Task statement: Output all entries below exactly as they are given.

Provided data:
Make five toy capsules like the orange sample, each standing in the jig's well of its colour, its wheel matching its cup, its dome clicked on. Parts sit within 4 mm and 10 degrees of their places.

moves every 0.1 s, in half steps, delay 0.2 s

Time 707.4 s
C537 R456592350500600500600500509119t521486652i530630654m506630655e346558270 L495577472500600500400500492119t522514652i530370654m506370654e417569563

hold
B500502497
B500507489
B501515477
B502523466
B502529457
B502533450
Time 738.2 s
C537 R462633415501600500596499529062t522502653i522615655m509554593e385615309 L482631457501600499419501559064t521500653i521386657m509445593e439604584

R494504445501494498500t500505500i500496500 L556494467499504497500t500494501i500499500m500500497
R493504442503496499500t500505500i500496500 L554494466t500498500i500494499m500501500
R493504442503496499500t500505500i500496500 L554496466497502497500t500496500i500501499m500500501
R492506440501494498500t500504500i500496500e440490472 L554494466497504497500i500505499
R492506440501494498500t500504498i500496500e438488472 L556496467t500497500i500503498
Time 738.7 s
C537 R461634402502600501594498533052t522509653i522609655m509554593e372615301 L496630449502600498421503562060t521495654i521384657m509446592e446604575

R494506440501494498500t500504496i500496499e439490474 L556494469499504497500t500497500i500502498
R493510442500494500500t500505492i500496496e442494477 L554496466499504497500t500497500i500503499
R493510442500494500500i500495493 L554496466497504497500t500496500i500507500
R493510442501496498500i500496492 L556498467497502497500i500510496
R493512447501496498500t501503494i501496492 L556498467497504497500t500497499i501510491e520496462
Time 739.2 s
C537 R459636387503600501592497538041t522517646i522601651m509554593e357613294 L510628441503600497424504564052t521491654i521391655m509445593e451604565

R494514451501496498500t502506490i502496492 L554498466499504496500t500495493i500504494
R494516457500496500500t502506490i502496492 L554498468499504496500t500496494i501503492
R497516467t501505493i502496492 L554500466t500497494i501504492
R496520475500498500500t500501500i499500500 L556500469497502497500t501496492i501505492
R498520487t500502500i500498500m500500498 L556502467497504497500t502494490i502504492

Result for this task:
Make five toy capsules like the orange sample, each standing in the jig's well of its colour, its wheel matching its cup, its dome clicked on. Parts sit within 4 mm and 10 degrees of their places.

moves every 0.1 s, in half steps, delay 0.2 s

Time 707.4 s
C537 R456592350500600500600500509119t521486652i530630654m506630655e346558270 L495577472500600500400500492119t522514652i530370654m506370654e417569563

hold
B500502497
B500507489
B501515477
B502523466
B502529457
B502533450
Time 738.2 s
C537 R462633415501600500596499529062t522502653i522615655m509554593e385615309 L482631457501600499419501559064t521500653i521386657m509445593e439604584

R494504445501494498500t500505500i500496500 L556494467499504497500t500494501i500499500m500500497
R493504442503496499500t500505500i500496500 L554494466t500498500i500494499m500501500
R493504442503496499500t500505500i500496500 L554496466497502497500t500496500i500501499m500500501
R492506440501494498500t500504500i500496500e440490472 L554494466497504497500i500505499
R492506440501494498500t500504498i500496500e438488472 L556496467t500497500i500503498
Time 738.7 s
C537 R461634402502600501594498533052t522509653i522609655m509554593e372615301 L496630449502600498421503562060t521495654i521384657m509446592e446604575

R494506440501494498500t500504496i500496499e439490474 L556494469499504497500t500497500i500502498
R493510442500494500500t500505492i500496496e442494477 L554496466499504497500t500497500i500503499
R493510442500494500500i500495493 L554496466497504497500t500496500i500507500
R493510442501496498500i500496492 L556498467497502497500i500510496
R493512447501496498500t501503494i501496492 L556498467497504497500t500497499i501510491e520496462
Time 739.2 s
C537 R459636387503600501592497538041t522517646i522601651m509554593e357613294 L510628441503600497424504564052t521491654i521391655m509445593e451604565

R494514451501496498500t502506490i502496492 L554498466499504496500t500495493i500504494
R494516457500496500500t502506490i502496492 L554498468499504496500t500496494i501503492
R497516467t501505493i502496492 L554500466t500497494i501504492
R496520475500498500500t500501500i499500500 L556500469497502497500t501496492i501505492
R498520487t500502500i500498500m500500498 L556502467497504497500t502494490i502504492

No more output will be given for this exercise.